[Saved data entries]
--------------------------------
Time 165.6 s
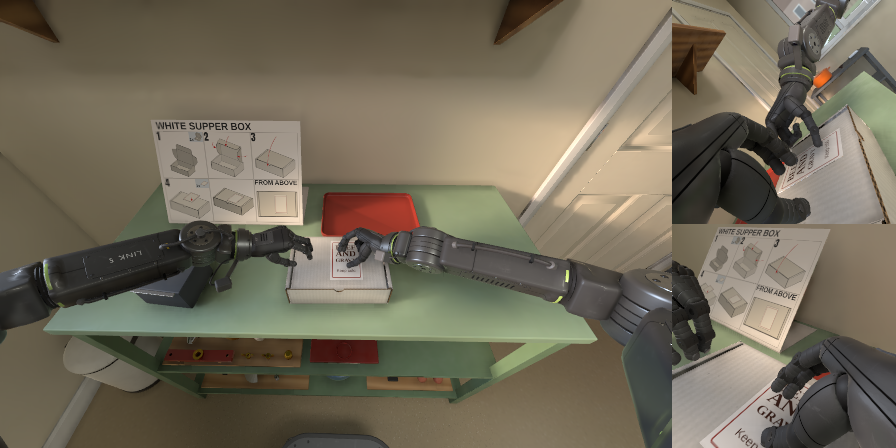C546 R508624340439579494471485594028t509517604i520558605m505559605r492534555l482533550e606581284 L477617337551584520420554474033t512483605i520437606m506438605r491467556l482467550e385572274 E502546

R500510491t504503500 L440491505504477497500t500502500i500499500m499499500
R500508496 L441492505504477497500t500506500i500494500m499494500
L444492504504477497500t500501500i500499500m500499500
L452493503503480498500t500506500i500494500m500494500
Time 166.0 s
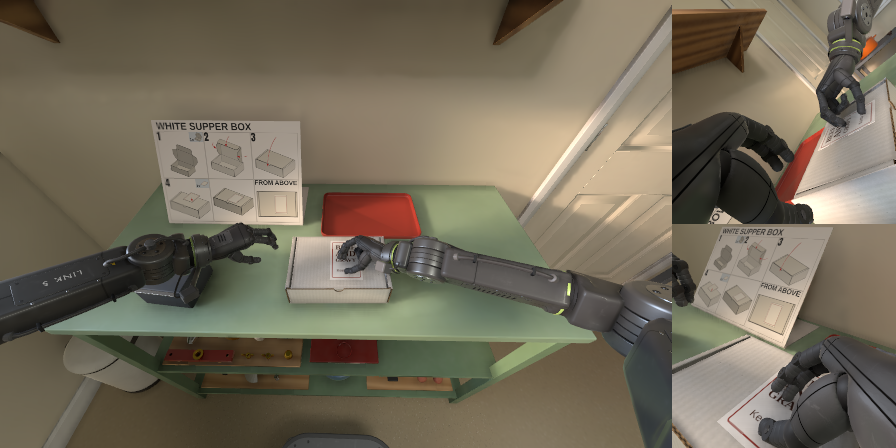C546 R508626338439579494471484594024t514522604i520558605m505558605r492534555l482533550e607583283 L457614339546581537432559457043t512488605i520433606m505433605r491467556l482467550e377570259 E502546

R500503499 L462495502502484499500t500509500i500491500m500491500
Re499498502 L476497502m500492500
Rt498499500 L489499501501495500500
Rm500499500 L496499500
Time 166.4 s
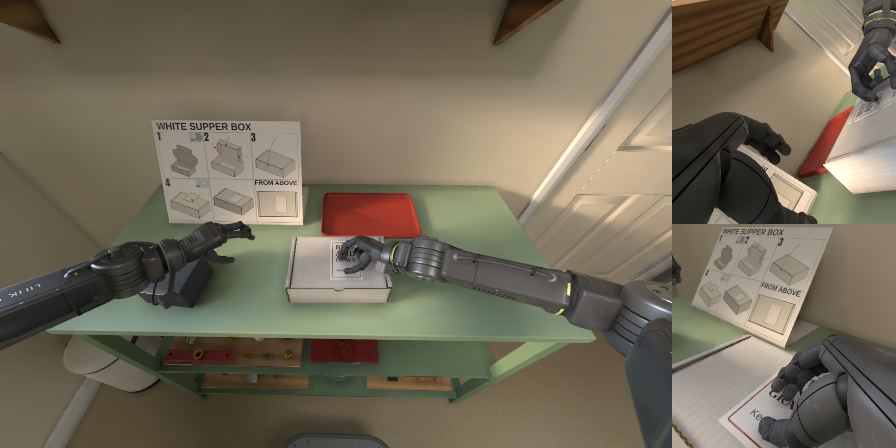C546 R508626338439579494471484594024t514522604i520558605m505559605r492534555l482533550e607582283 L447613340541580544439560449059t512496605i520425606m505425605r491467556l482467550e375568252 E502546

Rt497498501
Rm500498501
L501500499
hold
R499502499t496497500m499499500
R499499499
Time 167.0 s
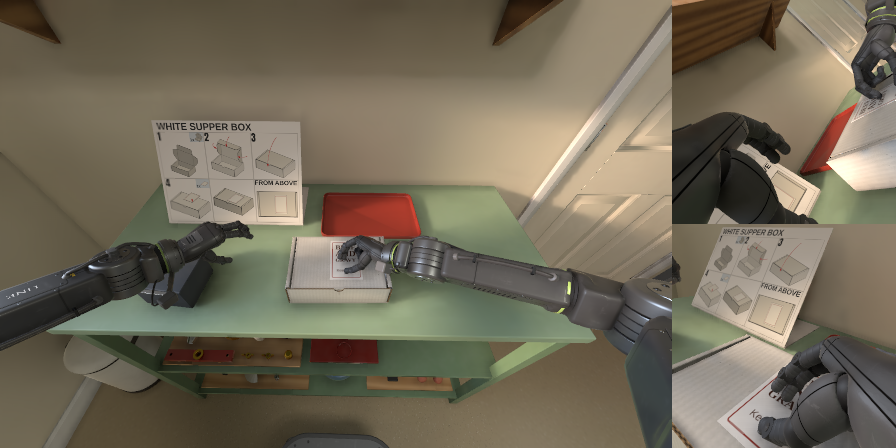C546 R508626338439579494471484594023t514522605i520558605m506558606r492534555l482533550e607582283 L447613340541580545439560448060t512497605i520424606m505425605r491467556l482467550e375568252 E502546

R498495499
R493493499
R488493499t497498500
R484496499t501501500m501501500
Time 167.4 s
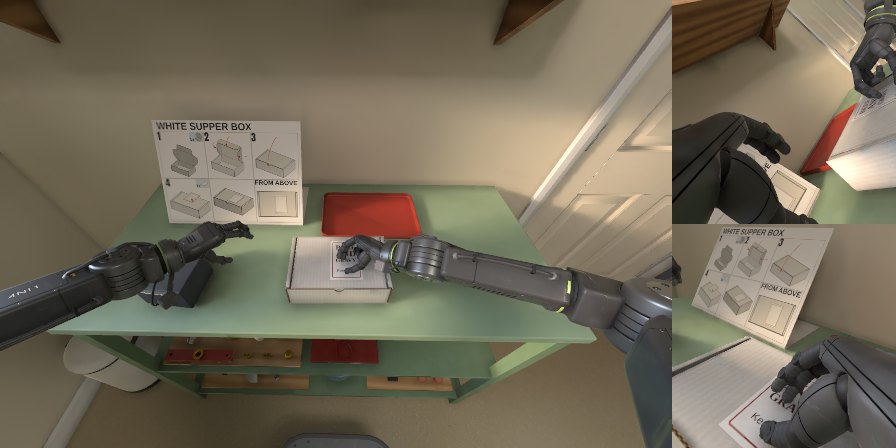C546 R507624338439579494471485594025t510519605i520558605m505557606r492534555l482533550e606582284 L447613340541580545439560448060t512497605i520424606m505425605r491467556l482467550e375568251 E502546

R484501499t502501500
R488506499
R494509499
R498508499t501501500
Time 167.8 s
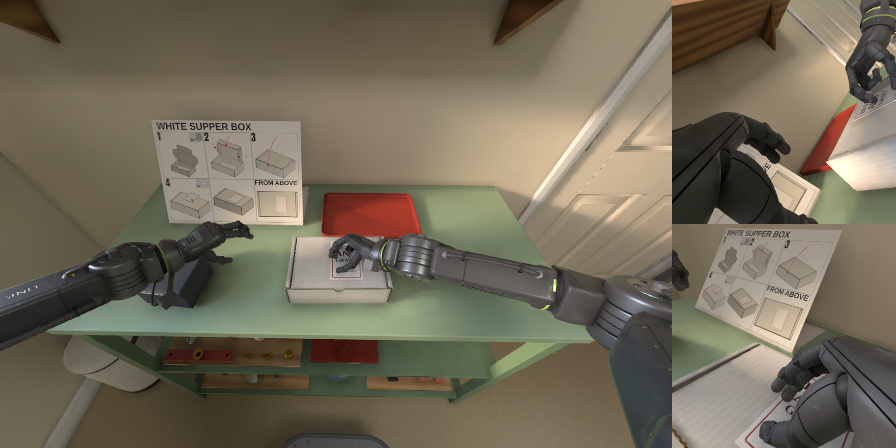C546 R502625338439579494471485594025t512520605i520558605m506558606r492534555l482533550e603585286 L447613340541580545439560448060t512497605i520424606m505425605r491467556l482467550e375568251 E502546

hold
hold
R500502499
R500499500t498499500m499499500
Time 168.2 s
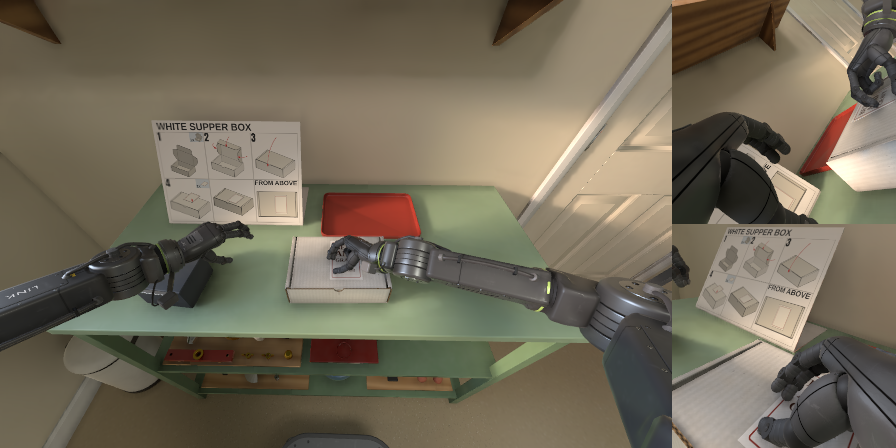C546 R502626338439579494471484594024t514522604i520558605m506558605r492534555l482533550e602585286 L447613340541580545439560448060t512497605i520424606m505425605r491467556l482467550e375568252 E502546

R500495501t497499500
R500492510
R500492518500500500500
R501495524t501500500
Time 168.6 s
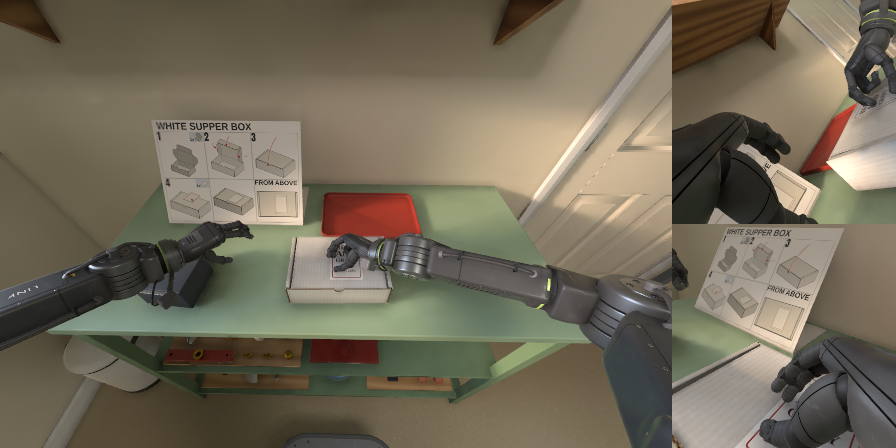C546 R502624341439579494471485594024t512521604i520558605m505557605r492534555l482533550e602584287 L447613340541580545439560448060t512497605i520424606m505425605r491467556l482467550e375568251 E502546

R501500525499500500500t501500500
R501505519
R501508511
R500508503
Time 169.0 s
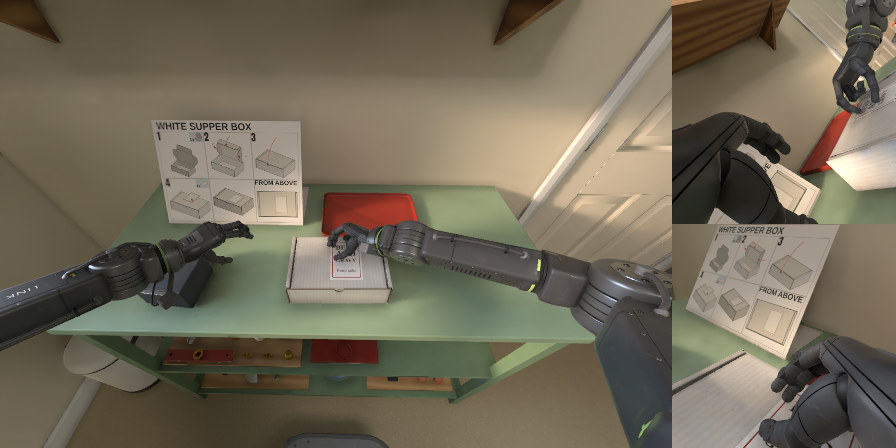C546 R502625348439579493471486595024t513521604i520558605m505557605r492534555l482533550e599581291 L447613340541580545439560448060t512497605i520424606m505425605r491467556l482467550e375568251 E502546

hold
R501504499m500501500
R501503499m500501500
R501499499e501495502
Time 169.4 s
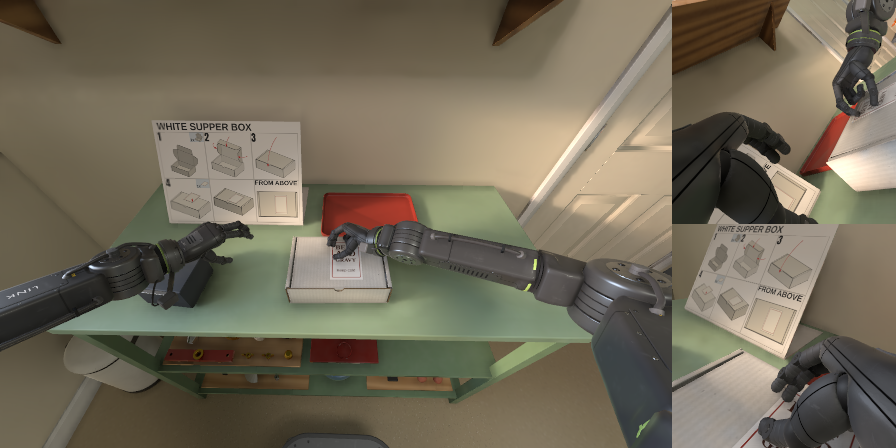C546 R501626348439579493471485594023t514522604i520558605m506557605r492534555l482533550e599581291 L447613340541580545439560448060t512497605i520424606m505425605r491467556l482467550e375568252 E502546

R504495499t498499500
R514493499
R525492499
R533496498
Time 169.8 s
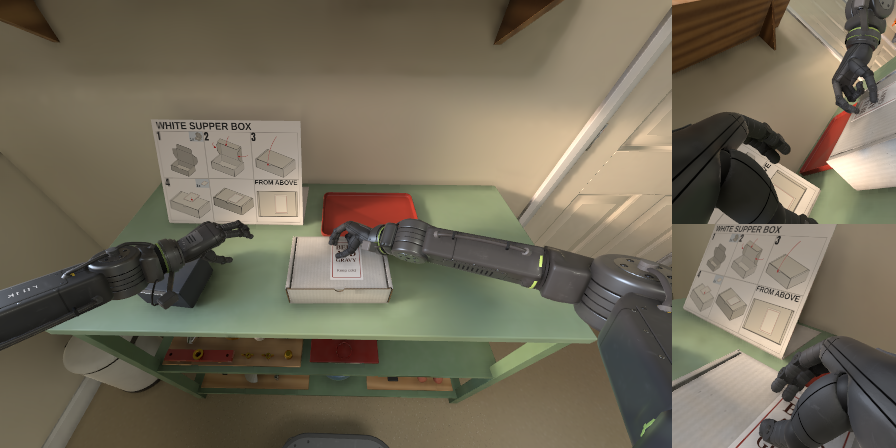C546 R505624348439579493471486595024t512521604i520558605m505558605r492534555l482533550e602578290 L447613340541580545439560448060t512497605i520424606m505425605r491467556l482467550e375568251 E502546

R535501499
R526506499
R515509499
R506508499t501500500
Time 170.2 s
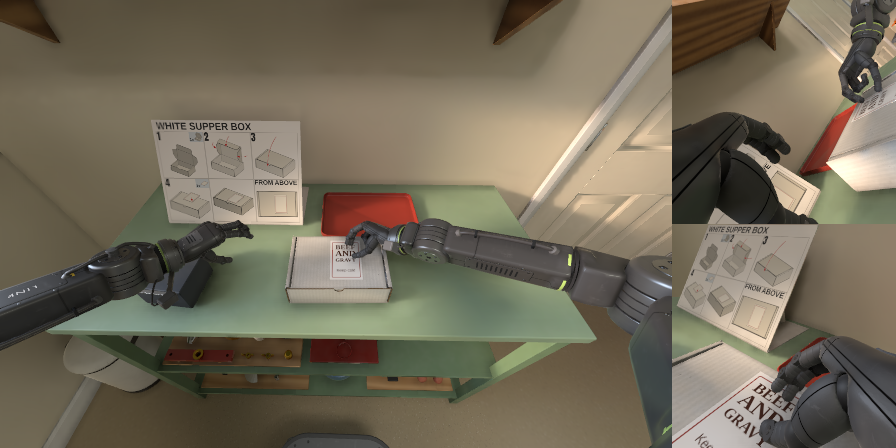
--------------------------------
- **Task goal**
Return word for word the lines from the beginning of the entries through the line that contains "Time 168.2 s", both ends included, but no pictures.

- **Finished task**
Time 165.6 s
C546 R508624340439579494471485594028t509517604i520558605m505559605r492534555l482533550e606581284 L477617337551584520420554474033t512483605i520437606m506438605r491467556l482467550e385572274 E502546

R500510491t504503500 L440491505504477497500t500502500i500499500m499499500
R500508496 L441492505504477497500t500506500i500494500m499494500
L444492504504477497500t500501500i500499500m500499500
L452493503503480498500t500506500i500494500m500494500
Time 166.0 s
C546 R508626338439579494471484594024t514522604i520558605m505558605r492534555l482533550e607583283 L457614339546581537432559457043t512488605i520433606m505433605r491467556l482467550e377570259 E502546

R500503499 L462495502502484499500t500509500i500491500m500491500
Re499498502 L476497502m500492500
Rt498499500 L489499501501495500500
Rm500499500 L496499500
Time 166.4 s
C546 R508626338439579494471484594024t514522604i520558605m505559605r492534555l482533550e607582283 L447613340541580544439560449059t512496605i520425606m505425605r491467556l482467550e375568252 E502546

Rt497498501
Rm500498501
L501500499
hold
R499502499t496497500m499499500
R499499499
Time 167.0 s
C546 R508626338439579494471484594023t514522605i520558605m506558606r492534555l482533550e607582283 L447613340541580545439560448060t512497605i520424606m505425605r491467556l482467550e375568252 E502546

R498495499
R493493499
R488493499t497498500
R484496499t501501500m501501500
Time 167.4 s
C546 R507624338439579494471485594025t510519605i520558605m505557606r492534555l482533550e606582284 L447613340541580545439560448060t512497605i520424606m505425605r491467556l482467550e375568251 E502546

R484501499t502501500
R488506499
R494509499
R498508499t501501500
Time 167.8 s
C546 R502625338439579494471485594025t512520605i520558605m506558606r492534555l482533550e603585286 L447613340541580545439560448060t512497605i520424606m505425605r491467556l482467550e375568251 E502546

hold
hold
R500502499
R500499500t498499500m499499500
Time 168.2 s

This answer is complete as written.